Бюст Н. П. Бехтеревой, установленный в Институт мозга человека РАН. Фото Н. Лесковой.
— Мне показалось ценным в воспоминаниях Бехтеревой, то, что она воспринимала эти видения как учёный. Она отдавала себе отчёт, что это не призрак, а продукт деятельности её мозга. Но для неё это тоже было загадкой – как это работает.

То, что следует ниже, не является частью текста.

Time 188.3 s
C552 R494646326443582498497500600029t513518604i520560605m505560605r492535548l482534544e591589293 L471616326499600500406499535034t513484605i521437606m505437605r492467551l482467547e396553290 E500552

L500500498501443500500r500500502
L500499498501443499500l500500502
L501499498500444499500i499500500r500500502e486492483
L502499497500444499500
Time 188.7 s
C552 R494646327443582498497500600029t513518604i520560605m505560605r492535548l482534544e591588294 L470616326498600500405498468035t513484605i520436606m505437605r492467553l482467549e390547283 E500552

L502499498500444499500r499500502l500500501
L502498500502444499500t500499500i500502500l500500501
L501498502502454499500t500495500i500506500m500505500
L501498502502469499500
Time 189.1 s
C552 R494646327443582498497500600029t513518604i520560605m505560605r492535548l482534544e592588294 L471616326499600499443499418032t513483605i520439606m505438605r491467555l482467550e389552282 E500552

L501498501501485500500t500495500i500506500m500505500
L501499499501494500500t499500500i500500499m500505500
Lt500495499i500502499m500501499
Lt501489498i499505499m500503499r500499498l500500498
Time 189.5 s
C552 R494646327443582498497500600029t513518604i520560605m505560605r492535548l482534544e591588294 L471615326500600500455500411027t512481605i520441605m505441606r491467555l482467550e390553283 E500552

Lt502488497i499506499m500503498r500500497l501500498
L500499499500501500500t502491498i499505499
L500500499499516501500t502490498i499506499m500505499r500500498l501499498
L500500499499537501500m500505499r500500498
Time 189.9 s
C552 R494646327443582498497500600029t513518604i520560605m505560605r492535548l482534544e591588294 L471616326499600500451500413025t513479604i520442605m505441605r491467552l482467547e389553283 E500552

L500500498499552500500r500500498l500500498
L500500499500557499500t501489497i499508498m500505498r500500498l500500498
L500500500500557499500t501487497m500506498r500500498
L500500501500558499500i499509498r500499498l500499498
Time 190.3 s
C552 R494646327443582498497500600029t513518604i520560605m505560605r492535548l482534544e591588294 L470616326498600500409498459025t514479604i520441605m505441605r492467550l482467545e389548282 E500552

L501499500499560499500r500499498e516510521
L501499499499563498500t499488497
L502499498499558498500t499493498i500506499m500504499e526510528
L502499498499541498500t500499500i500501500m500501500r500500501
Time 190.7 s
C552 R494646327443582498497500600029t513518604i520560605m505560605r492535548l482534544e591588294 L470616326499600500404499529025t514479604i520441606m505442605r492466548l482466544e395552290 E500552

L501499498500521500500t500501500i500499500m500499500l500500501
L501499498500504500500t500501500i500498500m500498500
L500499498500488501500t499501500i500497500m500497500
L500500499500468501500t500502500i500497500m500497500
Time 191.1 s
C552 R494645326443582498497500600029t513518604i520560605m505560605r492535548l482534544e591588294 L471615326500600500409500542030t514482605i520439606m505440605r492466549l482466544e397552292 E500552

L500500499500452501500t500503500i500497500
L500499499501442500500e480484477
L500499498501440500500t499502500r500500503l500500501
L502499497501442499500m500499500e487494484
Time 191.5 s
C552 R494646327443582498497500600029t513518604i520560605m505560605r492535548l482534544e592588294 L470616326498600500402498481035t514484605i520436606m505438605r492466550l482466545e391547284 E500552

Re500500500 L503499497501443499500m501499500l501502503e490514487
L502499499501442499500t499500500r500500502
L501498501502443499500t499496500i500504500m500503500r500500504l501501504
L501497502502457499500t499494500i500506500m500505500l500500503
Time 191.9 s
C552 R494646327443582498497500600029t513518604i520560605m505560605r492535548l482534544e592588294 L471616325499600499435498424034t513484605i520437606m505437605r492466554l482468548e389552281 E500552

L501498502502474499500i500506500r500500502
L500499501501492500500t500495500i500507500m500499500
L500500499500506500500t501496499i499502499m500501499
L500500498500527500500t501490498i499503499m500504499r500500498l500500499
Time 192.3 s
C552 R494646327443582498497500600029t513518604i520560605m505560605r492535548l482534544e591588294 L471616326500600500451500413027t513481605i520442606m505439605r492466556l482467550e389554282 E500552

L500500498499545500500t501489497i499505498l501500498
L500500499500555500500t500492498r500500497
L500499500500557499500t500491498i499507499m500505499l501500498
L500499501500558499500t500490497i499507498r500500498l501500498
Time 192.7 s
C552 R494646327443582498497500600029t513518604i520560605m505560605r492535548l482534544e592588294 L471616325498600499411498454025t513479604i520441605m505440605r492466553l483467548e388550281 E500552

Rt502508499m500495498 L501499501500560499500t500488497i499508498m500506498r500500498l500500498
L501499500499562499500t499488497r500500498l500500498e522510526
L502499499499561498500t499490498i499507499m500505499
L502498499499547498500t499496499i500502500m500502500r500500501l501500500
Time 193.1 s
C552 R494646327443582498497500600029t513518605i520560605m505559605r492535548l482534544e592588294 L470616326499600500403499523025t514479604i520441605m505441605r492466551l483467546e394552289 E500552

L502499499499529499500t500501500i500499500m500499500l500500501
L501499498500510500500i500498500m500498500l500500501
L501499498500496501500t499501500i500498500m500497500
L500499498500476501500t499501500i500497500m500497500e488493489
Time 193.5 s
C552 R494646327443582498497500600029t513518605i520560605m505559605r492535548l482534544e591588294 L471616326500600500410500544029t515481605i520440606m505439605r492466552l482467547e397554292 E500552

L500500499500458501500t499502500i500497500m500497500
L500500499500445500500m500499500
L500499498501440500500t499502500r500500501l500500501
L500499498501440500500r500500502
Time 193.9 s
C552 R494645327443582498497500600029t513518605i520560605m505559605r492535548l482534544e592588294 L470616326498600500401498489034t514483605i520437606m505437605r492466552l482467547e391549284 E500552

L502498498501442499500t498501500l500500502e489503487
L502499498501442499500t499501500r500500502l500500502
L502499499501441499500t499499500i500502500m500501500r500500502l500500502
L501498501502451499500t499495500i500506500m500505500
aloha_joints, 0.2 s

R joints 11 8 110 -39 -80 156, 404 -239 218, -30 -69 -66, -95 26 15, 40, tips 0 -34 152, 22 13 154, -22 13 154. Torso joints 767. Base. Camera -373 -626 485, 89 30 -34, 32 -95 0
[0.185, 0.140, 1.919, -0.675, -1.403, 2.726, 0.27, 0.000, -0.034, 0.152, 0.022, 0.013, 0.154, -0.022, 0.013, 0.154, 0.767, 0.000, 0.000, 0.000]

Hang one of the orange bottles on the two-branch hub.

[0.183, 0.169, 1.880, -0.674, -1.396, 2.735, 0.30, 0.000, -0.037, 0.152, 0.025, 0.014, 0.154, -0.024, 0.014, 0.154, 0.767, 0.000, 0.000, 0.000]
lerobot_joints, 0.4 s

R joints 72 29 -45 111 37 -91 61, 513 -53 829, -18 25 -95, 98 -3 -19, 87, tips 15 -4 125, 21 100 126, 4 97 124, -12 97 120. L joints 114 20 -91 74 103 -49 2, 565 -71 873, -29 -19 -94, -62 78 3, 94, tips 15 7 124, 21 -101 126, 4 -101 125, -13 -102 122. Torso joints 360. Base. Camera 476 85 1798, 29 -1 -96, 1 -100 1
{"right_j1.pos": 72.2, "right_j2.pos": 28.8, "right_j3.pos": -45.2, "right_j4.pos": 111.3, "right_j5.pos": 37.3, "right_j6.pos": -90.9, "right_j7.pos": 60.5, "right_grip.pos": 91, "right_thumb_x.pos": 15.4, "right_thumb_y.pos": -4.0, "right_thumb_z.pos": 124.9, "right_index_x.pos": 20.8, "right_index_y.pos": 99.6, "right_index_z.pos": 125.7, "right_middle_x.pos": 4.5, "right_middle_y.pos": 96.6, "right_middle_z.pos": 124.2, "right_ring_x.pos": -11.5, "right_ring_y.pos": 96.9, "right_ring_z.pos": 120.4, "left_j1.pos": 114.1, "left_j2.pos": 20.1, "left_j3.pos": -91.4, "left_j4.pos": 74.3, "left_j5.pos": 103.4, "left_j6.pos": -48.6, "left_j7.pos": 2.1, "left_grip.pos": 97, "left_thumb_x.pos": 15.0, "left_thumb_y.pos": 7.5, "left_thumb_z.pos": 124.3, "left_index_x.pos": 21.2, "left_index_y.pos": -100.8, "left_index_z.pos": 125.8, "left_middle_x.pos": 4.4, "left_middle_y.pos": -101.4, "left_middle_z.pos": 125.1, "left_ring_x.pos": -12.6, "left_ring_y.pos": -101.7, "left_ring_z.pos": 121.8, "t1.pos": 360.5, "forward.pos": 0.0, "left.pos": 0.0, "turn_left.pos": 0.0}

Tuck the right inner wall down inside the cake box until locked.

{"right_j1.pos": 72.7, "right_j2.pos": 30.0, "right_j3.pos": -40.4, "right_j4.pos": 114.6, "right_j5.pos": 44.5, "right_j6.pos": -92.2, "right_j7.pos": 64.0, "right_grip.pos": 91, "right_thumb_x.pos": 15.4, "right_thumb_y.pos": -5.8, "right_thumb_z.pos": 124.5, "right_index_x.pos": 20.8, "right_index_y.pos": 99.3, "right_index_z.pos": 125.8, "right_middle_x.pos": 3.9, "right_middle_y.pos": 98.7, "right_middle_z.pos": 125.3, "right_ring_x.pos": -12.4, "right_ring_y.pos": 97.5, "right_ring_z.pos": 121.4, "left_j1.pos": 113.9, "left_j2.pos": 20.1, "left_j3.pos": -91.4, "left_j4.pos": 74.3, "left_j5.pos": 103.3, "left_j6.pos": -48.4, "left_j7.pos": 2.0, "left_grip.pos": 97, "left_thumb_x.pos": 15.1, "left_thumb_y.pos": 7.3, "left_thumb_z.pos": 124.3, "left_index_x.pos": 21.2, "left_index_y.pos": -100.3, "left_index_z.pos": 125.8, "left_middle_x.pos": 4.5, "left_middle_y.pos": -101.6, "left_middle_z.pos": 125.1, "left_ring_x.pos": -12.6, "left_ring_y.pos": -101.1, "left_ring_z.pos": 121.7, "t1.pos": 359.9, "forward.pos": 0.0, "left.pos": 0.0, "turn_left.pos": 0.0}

— Академик Константин Владимирович Анохин долго исследовал память и понял, что один из механизмов памяти касается эпигенетического записывания картин. Особенно эпигенетика включается, когда организм воспринимает что-то, как стресс. Это так называемый «витальный стресс». У Натальи Петровны по жизни этих витальных стрессов было много. Все эти стрессы эпигенетика записывает на «жёсткие диски», которые определяют потом изменения синтеза клеточных белков. Вполне возможно: всё, что записано в наш базовый мозг на уровне белков, может проявляться определёнными картинами.
— Получается, что человек в состоянии хронического стресса может обладать какими-то необычным способностями?
— Нет, это касается людей, переживших в своей жизни несколько периодов или эпизодов витальных стрессов. Для меня как для врача всегда существовала категория пациентов – «блокадники», те, кто в Ленинграде был всю блокаду. Это другие люди. Или люди, которые пережили концлагеря, они абсолютно другие. Но, опять-таки, это воздействие на уровне витального стресса. После него человек становится другим.
— И они могут испытывать подобные видения?
— Могут. Но здесь важно не то, что возникло. Важно принципиальное внутреннее понимание этого и его интерпретация.
— Значит ли это, что если мозг человека способен рождать видения, то он знает больше, чем мы думаем?
— У людей интеллектуального масштаба Натальи Петровны мир опыта и интуиции на порядок выше. Она этим очень хорошо оперировала. Мы всё время находимся в удивительной ситуации взаимодействия тела, которое носит мозг, и нашего сознания. Вселенная вне нас – и Вселенная в нас. То, что мы живём в иллюзорном мире, позволяет нам выживать как биологическому объекту. Природа хитро устроила: все биологические объекты живут в иллюзорном мире.
— Каждый в своём?
— Да. Мы не можем объяснить, например, каким образом функционирует ряд птиц, включая тех же ворон, у них в мозге нет коры, а когнитивная функция есть. Вот у нас есть кора головного мозга, и мы ею гордимся. Но почему уровень вороны соответствует интеллектуальным способностям чуть ли не десятилетнего ребёнка? По разговорам с микробиологами и вирусологами знаю: когда они в свою чашку Петри усаживают разных микробов – стафилококков, стрептококков, кишечную палочку, то потом они видят, что особенность поведения этой популяции клеток, то, как они конкурируют за пространство, за питание, напоминает популяцию высокоорганизованных биологических существ. Характер поведения одноклеточных структур в популяции такой же, как у нас с вами. Как такое возможно? Вот почему я говорю, что мы живем в иллюзорном мире. Получается так: мы исследуем изображение в зеркале, не зная, кто стоит перед зеркалом. Это очередная ловушка. И мы попадаемся в эти ловушки. Но мы должны, блуждая в этом зазеркалье, продолжать научный поиск – иного пути нет.